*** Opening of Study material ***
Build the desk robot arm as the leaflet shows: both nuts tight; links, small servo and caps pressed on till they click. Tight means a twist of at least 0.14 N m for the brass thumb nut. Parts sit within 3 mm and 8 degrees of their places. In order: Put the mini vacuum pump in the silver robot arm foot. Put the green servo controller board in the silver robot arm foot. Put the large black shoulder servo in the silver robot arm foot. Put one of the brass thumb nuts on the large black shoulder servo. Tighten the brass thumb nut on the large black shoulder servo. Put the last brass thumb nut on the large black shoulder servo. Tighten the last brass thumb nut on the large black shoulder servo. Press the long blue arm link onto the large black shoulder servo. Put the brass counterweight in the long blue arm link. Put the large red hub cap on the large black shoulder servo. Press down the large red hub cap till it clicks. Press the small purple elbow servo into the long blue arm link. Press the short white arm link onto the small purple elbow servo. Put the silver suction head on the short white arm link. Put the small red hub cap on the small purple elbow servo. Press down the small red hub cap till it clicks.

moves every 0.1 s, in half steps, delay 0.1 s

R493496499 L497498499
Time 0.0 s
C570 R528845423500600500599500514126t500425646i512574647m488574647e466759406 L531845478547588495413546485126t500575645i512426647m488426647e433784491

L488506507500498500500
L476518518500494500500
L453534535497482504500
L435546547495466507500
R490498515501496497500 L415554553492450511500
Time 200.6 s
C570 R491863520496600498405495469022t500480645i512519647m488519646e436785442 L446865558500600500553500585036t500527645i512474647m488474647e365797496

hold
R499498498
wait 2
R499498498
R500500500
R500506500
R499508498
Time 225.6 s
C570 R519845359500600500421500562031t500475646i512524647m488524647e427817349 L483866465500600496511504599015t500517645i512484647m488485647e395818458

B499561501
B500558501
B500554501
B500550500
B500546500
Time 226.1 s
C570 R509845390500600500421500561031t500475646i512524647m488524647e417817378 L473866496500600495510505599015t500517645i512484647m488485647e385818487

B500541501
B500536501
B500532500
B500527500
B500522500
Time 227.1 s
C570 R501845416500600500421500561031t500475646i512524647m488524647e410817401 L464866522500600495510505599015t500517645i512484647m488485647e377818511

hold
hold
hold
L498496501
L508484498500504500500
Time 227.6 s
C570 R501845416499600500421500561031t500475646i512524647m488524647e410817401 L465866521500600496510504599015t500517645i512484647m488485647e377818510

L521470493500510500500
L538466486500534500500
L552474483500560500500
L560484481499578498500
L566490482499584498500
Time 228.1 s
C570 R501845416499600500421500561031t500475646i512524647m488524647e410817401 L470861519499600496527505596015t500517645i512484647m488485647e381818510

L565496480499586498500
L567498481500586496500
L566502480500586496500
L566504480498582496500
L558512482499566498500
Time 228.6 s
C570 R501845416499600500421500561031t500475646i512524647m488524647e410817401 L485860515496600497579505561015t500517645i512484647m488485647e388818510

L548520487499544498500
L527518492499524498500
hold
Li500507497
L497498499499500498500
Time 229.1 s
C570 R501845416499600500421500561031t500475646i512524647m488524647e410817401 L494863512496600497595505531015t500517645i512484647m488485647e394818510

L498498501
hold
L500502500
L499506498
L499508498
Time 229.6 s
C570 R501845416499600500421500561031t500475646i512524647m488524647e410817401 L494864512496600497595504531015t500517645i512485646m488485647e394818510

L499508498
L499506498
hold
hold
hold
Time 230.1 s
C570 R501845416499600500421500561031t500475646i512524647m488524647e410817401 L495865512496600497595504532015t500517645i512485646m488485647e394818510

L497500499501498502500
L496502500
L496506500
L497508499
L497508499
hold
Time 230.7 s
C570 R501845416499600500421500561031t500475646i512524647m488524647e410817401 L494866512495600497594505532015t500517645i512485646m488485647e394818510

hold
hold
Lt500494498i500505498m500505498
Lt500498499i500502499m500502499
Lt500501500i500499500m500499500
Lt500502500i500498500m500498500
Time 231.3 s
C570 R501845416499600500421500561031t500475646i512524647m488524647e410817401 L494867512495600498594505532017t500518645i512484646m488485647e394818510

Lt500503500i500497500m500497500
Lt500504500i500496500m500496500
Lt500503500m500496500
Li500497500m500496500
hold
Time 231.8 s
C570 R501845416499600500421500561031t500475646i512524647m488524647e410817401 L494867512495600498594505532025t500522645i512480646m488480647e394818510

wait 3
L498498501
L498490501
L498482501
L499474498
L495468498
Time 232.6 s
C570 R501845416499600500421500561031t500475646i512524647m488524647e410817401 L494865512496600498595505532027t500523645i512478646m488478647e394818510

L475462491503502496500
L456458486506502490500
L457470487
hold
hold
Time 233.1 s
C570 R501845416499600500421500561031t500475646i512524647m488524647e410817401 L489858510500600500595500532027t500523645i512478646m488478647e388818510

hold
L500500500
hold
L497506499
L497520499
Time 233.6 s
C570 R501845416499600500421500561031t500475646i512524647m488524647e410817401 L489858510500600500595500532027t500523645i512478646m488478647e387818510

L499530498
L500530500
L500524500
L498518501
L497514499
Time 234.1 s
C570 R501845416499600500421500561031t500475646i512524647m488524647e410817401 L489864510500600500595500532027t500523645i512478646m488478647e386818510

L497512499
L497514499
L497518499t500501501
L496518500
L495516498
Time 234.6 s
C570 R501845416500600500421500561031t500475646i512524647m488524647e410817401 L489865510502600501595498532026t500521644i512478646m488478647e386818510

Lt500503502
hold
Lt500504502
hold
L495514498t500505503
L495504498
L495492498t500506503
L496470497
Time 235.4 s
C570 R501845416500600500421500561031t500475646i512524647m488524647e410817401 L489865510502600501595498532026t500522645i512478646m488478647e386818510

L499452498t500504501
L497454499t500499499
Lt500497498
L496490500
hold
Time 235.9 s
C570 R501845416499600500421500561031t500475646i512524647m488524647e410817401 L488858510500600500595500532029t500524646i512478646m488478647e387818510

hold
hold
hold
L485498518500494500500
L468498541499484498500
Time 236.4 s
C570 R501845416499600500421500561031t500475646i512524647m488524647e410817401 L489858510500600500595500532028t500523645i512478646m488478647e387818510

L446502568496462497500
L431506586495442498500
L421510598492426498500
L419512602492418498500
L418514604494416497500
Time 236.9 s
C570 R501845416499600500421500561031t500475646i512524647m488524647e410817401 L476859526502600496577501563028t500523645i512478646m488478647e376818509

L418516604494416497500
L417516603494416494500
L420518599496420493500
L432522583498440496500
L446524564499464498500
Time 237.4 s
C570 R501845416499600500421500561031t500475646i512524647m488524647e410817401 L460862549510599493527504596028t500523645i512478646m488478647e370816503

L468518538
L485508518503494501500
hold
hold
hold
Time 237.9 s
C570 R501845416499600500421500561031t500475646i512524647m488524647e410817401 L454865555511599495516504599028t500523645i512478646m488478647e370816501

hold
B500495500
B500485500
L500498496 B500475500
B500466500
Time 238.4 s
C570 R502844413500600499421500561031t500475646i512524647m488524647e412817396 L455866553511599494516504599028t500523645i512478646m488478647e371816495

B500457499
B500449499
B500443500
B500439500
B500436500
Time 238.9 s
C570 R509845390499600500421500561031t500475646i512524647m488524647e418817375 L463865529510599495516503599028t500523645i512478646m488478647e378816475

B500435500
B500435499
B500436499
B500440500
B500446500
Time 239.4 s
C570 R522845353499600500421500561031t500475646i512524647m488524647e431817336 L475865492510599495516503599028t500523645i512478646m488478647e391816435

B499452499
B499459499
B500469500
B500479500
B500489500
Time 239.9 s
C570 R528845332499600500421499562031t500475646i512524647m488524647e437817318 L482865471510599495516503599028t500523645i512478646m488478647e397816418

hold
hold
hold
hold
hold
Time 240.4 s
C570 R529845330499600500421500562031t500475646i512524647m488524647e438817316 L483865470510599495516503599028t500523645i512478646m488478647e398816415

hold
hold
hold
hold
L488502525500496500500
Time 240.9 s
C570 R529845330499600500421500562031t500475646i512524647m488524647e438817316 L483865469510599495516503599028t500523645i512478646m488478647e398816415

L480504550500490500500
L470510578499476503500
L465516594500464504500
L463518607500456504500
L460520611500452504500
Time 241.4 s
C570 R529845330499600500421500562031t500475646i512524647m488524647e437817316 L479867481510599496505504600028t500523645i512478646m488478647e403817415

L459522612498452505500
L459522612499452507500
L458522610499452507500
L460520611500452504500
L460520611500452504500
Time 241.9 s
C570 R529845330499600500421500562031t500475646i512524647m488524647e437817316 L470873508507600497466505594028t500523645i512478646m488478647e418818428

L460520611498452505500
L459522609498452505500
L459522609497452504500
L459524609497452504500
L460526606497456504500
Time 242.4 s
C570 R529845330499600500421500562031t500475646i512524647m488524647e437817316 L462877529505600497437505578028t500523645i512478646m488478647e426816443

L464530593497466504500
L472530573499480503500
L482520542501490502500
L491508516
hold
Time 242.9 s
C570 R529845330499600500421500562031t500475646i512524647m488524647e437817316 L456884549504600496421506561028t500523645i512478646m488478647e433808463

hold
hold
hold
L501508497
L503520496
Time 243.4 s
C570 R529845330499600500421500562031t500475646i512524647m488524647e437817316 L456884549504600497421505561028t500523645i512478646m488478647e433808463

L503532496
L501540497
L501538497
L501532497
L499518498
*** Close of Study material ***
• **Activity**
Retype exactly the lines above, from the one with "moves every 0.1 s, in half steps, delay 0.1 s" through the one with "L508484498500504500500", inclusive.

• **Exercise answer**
moves every 0.1 s, in half steps, delay 0.1 s

R493496499 L497498499
Time 0.0 s
C570 R528845423500600500599500514126t500425646i512574647m488574647e466759406 L531845478547588495413546485126t500575645i512426647m488426647e433784491

L488506507500498500500
L476518518500494500500
L453534535497482504500
L435546547495466507500
R490498515501496497500 L415554553492450511500
Time 200.6 s
C570 R491863520496600498405495469022t500480645i512519647m488519646e436785442 L446865558500600500553500585036t500527645i512474647m488474647e365797496

hold
R499498498
wait 2
R499498498
R500500500
R500506500
R499508498
Time 225.6 s
C570 R519845359500600500421500562031t500475646i512524647m488524647e427817349 L483866465500600496511504599015t500517645i512484647m488485647e395818458

B499561501
B500558501
B500554501
B500550500
B500546500
Time 226.1 s
C570 R509845390500600500421500561031t500475646i512524647m488524647e417817378 L473866496500600495510505599015t500517645i512484647m488485647e385818487

B500541501
B500536501
B500532500
B500527500
B500522500
Time 227.1 s
C570 R501845416500600500421500561031t500475646i512524647m488524647e410817401 L464866522500600495510505599015t500517645i512484647m488485647e377818511

hold
hold
hold
L498496501
L508484498500504500500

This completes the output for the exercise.